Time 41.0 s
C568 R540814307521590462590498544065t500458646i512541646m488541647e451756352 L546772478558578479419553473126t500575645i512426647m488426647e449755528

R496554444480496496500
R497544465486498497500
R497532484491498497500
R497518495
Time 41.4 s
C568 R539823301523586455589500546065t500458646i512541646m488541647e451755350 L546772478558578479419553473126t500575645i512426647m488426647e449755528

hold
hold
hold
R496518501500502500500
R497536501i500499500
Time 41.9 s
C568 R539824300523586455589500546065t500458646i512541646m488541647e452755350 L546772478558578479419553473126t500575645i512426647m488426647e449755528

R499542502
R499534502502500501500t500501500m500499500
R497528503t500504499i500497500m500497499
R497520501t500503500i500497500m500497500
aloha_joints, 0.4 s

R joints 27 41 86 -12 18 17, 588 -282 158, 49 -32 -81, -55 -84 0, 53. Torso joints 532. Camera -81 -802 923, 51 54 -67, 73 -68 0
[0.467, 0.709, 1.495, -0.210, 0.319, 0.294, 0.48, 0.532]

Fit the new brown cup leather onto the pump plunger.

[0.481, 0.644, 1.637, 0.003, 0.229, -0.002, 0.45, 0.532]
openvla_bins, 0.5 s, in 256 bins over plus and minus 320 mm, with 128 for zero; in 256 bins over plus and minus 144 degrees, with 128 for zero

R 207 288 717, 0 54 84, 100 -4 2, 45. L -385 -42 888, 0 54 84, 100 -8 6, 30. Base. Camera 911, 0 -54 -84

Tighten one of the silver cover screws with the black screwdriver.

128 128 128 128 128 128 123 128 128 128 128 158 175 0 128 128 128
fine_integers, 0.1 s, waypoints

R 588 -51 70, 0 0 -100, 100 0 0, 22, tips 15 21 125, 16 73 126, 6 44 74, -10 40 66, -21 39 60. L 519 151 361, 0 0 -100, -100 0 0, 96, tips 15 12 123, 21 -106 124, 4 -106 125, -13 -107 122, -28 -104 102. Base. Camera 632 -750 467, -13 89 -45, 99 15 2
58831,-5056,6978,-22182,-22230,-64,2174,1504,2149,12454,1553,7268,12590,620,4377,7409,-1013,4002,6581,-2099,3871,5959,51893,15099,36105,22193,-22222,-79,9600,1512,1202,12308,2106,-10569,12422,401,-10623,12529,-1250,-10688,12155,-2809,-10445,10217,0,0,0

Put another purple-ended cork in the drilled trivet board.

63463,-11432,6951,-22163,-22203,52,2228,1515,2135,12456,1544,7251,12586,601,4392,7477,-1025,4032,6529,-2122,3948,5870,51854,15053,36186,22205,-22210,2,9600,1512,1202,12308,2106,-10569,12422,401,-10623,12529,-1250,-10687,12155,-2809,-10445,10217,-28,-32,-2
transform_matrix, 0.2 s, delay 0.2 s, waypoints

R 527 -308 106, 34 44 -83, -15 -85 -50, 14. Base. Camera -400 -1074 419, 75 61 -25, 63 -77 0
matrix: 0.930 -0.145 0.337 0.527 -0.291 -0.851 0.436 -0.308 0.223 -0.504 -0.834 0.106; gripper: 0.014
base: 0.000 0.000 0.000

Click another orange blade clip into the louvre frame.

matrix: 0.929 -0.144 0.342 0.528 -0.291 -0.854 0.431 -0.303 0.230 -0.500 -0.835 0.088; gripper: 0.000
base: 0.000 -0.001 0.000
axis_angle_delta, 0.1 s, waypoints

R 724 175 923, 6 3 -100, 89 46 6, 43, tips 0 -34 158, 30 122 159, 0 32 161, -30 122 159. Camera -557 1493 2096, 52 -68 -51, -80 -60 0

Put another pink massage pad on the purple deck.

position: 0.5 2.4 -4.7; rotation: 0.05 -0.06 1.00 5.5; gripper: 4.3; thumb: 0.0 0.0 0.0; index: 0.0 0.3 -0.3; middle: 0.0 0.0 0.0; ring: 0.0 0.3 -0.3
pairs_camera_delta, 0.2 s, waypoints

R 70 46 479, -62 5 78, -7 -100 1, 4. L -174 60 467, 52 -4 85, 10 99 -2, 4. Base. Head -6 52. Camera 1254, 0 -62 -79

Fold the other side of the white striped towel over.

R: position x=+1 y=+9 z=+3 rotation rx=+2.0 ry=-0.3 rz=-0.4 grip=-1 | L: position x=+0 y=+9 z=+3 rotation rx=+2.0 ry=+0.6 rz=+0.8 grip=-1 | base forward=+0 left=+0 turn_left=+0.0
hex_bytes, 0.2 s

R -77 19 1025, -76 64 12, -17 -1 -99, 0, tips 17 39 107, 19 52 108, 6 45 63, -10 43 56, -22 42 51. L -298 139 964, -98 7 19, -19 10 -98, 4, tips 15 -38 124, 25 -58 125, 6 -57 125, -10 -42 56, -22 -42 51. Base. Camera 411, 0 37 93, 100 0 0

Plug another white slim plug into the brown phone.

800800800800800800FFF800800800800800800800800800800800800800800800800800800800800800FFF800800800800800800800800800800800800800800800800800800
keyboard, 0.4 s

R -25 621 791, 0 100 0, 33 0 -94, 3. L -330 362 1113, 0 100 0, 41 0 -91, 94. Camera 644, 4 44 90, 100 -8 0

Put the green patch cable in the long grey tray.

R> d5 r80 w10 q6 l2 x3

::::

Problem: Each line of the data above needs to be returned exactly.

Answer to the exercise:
Time 41.0 s
C568 R540814307521590462590498544065t500458646i512541646m488541647e451756352 L546772478558578479419553473126t500575645i512426647m488426647e449755528

R496554444480496496500
R497544465486498497500
R497532484491498497500
R497518495
Time 41.4 s
C568 R539823301523586455589500546065t500458646i512541646m488541647e451755350 L546772478558578479419553473126t500575645i512426647m488426647e449755528

hold
hold
hold
R496518501500502500500
R497536501i500499500
Time 41.9 s
C568 R539824300523586455589500546065t500458646i512541646m488541647e452755350 L546772478558578479419553473126t500575645i512426647m488426647e449755528

R499542502
R499534502502500501500t500501500m500499500
R497528503t500504499i500497500m500497499
R497520501t500503500i500497500m500497500
aloha_joints, 0.4 s

R joints 27 41 86 -12 18 17, 588 -282 158, 49 -32 -81, -55 -84 0, 53. Torso joints 532. Camera -81 -802 923, 51 54 -67, 73 -68 0
[0.467, 0.709, 1.495, -0.210, 0.319, 0.294, 0.48, 0.532]

Fit the new brown cup leather onto the pump plunger.

[0.481, 0.644, 1.637, 0.003, 0.229, -0.002, 0.45, 0.532]
openvla_bins, 0.5 s, in 256 bins over plus and minus 320 mm, with 128 for zero; in 256 bins over plus and minus 144 degrees, with 128 for zero

R 207 288 717, 0 54 84, 100 -4 2, 45. L -385 -42 888, 0 54 84, 100 -8 6, 30. Base. Camera 911, 0 -54 -84

Tighten one of the silver cover screws with the black screwdriver.

128 128 128 128 128 128 123 128 128 128 128 158 175 0 128 128 128
fine_integers, 0.1 s, waypoints

R 588 -51 70, 0 0 -100, 100 0 0, 22, tips 15 21 125, 16 73 126, 6 44 74, -10 40 66, -21 39 60. L 519 151 361, 0 0 -100, -100 0 0, 96, tips 15 12 123, 21 -106 124, 4 -106 125, -13 -107 122, -28 -104 102. Base. Camera 632 -750 467, -13 89 -45, 99 15 2
58831,-5056,6978,-22182,-22230,-64,2174,1504,2149,12454,1553,7268,12590,620,4377,7409,-1013,4002,6581,-2099,3871,5959,51893,15099,36105,22193,-22222,-79,9600,1512,1202,12308,2106,-10569,12422,401,-10623,12529,-1250,-10688,12155,-2809,-10445,10217,0,0,0

Put another purple-ended cork in the drilled trivet board.

63463,-11432,6951,-22163,-22203,52,2228,1515,2135,12456,1544,7251,12586,601,4392,7477,-1025,4032,6529,-2122,3948,5870,51854,15053,36186,22205,-22210,2,9600,1512,1202,12308,2106,-10569,12422,401,-10623,12529,-1250,-10687,12155,-2809,-10445,10217,-28,-32,-2
transform_matrix, 0.2 s, delay 0.2 s, waypoints

R 527 -308 106, 34 44 -83, -15 -85 -50, 14. Base. Camera -400 -1074 419, 75 61 -25, 63 -77 0
matrix: 0.930 -0.145 0.337 0.527 -0.291 -0.851 0.436 -0.308 0.223 -0.504 -0.834 0.106; gripper: 0.014
base: 0.000 0.000 0.000

Click another orange blade clip into the louvre frame.

matrix: 0.929 -0.144 0.342 0.528 -0.291 -0.854 0.431 -0.303 0.230 -0.500 -0.835 0.088; gripper: 0.000
base: 0.000 -0.001 0.000
axis_angle_delta, 0.1 s, waypoints

R 724 175 923, 6 3 -100, 89 46 6, 43, tips 0 -34 158, 30 122 159, 0 32 161, -30 122 159. Camera -557 1493 2096, 52 -68 -51, -80 -60 0

Put another pink massage pad on the purple deck.

position: 0.5 2.4 -4.7; rotation: 0.05 -0.06 1.00 5.5; gripper: 4.3; thumb: 0.0 0.0 0.0; index: 0.0 0.3 -0.3; middle: 0.0 0.0 0.0; ring: 0.0 0.3 -0.3
pairs_camera_delta, 0.2 s, waypoints

R 70 46 479, -62 5 78, -7 -100 1, 4. L -174 60 467, 52 -4 85, 10 99 -2, 4. Base. Head -6 52. Camera 1254, 0 -62 -79

Fold the other side of the white striped towel over.

R: position x=+1 y=+9 z=+3 rotation rx=+2.0 ry=-0.3 rz=-0.4 grip=-1 | L: position x=+0 y=+9 z=+3 rotation rx=+2.0 ry=+0.6 rz=+0.8 grip=-1 | base forward=+0 left=+0 turn_left=+0.0
hex_bytes, 0.2 s

R -77 19 1025, -76 64 12, -17 -1 -99, 0, tips 17 39 107, 19 52 108, 6 45 63, -10 43 56, -22 42 51. L -298 139 964, -98 7 19, -19 10 -98, 4, tips 15 -38 124, 25 -58 125, 6 -57 125, -10 -42 56, -22 -42 51. Base. Camera 411, 0 37 93, 100 0 0

Plug another white slim plug into the brown phone.

800800800800800800FFF800800800800800800800800800800800800800800800800800800800800800FFF800800800800800800800800800800800800800800800800800800
keyboard, 0.4 s

R -25 621 791, 0 100 0, 33 0 -94, 3. L -330 362 1113, 0 100 0, 41 0 -91, 94. Camera 644, 4 44 90, 100 -8 0

Put the green patch cable in the long grey tray.

R> d5 r80 w10 q6 l2 x3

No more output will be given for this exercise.